The subway in 1951, a bevy of new lines thanks to the unification of the IRT, the BMT and the IND, a consolidation we live with today. (Pic courtesy of NYC Subway)

PODCAST The amazing New York City subway system travels hundreds of miles under the earth and elevated through the boroughs. In this episode, we let you in on how it went from one long tunnel in 1904 to the busiest subway on earth.

This is our last episode in our series BOWERY BOYS ON THE GO, and we end it on the expansion of the New York City subway. Find out how some as innocuous sounding as the ‘Dual Contracts’ actually become one of the most important events in the city’s history, creating new underground rounds into Brooklyn, the Bronx and (wondrously!) and finally into Queens.
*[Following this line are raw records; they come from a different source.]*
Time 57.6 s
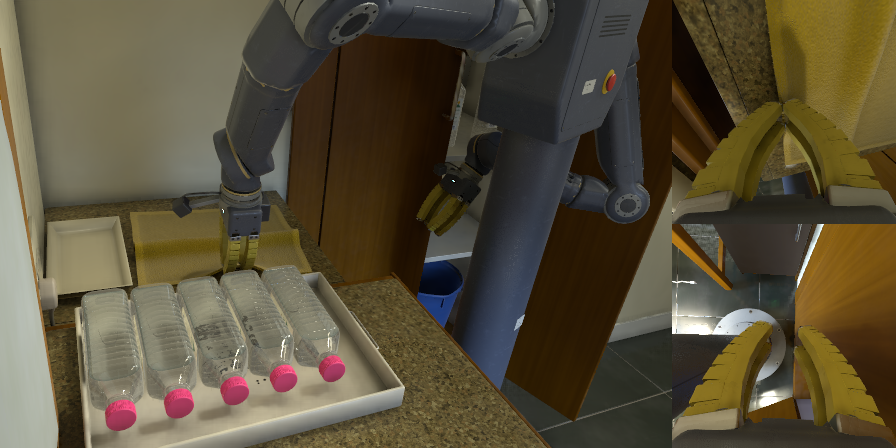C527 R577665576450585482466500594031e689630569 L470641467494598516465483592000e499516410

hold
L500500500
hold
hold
Then we’ll talk about the city’s IND line, which completes our modern track lines and gives the subway its modern sheen. After listening to this show, you won’t look at the Herald Square subway station the same way again.

ALSO: Bernhard Goetz, Mayor Jimmy Walker and the future present history of the Second Avenue Subway!
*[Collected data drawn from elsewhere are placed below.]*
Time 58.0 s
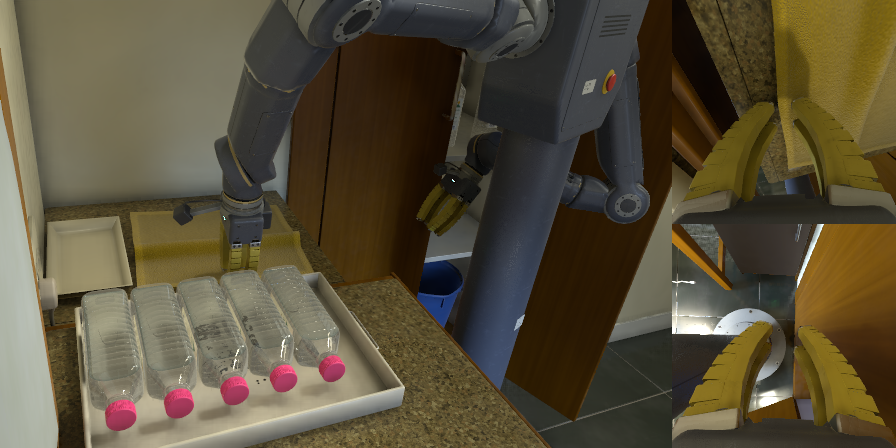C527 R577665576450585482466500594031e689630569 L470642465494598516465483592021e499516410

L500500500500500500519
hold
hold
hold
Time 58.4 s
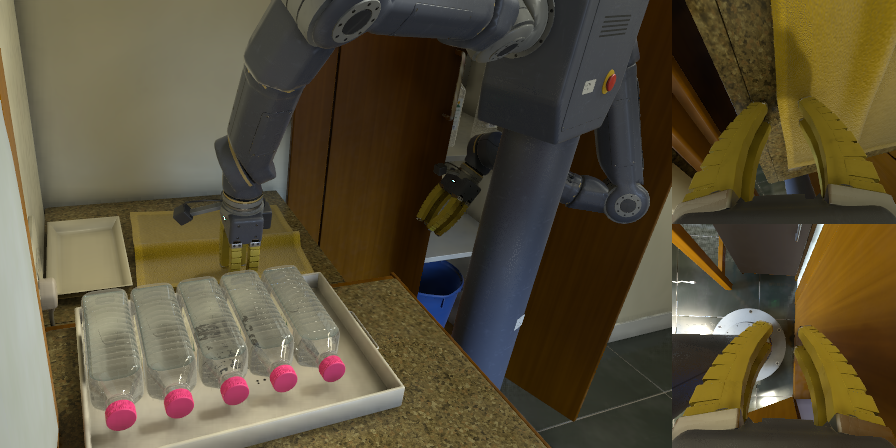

The Dual Contracts let the Interborough Rapid Transit (IRT) to expand its lines and opened Manhattan to Brooklyn Rapid Transit (BRT). And it allowed both companies to extend into Queens for the first time. Below is a simplified map from 1920 of extensions into midtown Manhattan and Queens. (Map below is from New York City Subway, the most invaluable resource on the web about subway history.)

The mean tracks of the subway during the 1970s. The price went up, ridership went down, and the whole line fell into disrepair. In John Conn’s photograph below, a destitute station looks abandoned. (You can see a whole gallery of Conn’s subway photographs at the Daily Beast.)

Bernhard Goetz, below at center, was labeled the ‘subway vigilante’ after shooting assailants on the subway in 1984, highlighting how dangerous New York’s subway had become. (Photo from here)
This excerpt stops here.